Gavin Graham's Go-To Golds

07/10/2020 5:00 am EST


Gavin Graham

Host, In-Depth Investing with Gavin Graham

Gold is often referred to as portfolio insurance, partially because it is not correlated with many other assets, and also because the supply cannot be increased rapidly, unlike paper (fiat) currencies, asserts Gavin Graham, contributing editor to Internet Wealth Builder.

Franco-Nevada (FNV) invests in royalties and income streams generated by a variety of different precious metals and oil and gas.
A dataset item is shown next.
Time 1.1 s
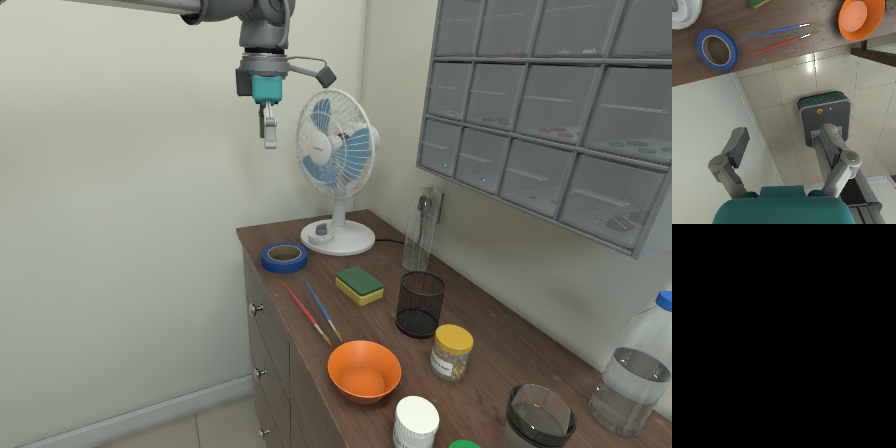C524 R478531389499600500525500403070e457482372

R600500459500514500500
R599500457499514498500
It has a large and diversified portfolio of cash-producing assets in Canada, the U.S., Australia, Africa, and Latin America.

The attraction of royalty companies is that they receive a percentage of the revenue generated from each ounce of metal or barrel of oil produced by the mines they have exposure to, but with no exposure to the costs and environmental liabilities involved in producing it.
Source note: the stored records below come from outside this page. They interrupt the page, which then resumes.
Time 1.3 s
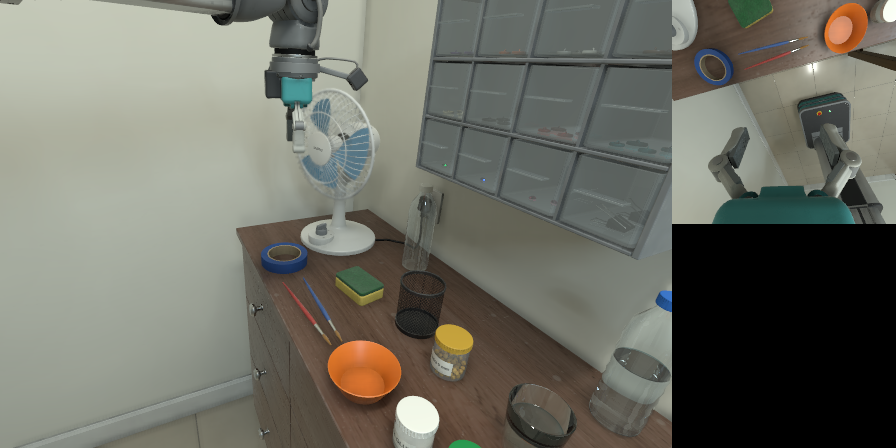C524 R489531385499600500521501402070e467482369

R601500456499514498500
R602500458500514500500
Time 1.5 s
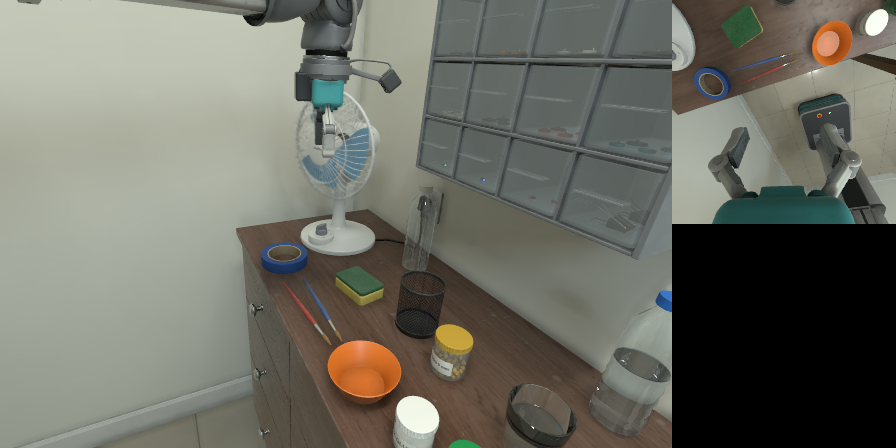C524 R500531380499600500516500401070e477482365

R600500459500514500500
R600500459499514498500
Franco-Nevada remains a "buy" for the low-risk nature of its operations, its broadly diversified portfolio by geography and material, and the growth in its growth equivalent ounces (GEO through new operations and expansion of existing projects.

Agnico Eagle Mines (AEM) is a senior Canadian gold miner operating eight mines in Canada, Finland, and Mexico. It recently brought on two new mines in Nunavut, Meliadine and Amaruq.
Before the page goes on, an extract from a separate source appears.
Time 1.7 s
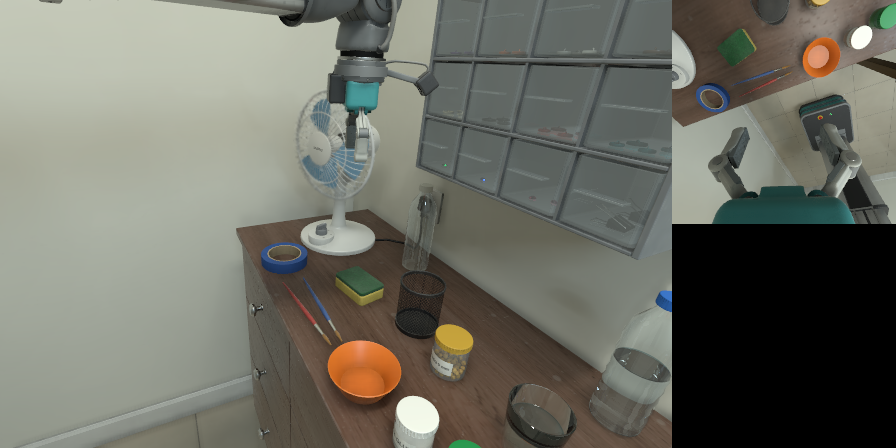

Agnico remains a Buy for the growth in its gold production to over 2 million ounces annually in 2021, its portfolio of well-run mines in politically stable jurisdictions, and its well-regarded management.

Pan American Silver Corp. (PAAS) is the largest primary silver producer in the world with a diversified portfolio of producing assets in mining-friendly jurisdictions like Peru, Mexico, Canada, Argentina, and Bolivia.

Pan American remains a Buy for its widely-diversified geographical exposure to silver mining in mining-friendly jurisdictions, the benefit it will receive from higher gold and silver prices, and lower local currency operating costs in Latin America.

It also benefits from the potential of the reopening of the Escobal mine in Guatemala that it acquired through its acquisition of Tahoe Resources in 2019. Escobal produced almost as much silver as the rest of Pan American in the last 12 months of its operations in 2017-18.

First Mining Gold (FFMGF) and owns 7 million ounces of measured and indicated gold and precious metals resources in mining-friendly jurisdictions in Ontario, Quebec, and Newfoundland. With no production, it is purely an asset play, so it is both illiquid and volatile.

First Mining’s largest property, the Springpole mines, is one of the largest undeveloped open pit gold deposits in Canada. First Mining remains an interesting target for an acquirer looking for proven resources in mining-friendly jurisdictions.

At $9 per ounce of indicated gold, Fist Mining sells at a big discount not only to other North American developers ($38 per ounce average) but even to non-North American developers at $34 per ounce. It remains a speculative buy.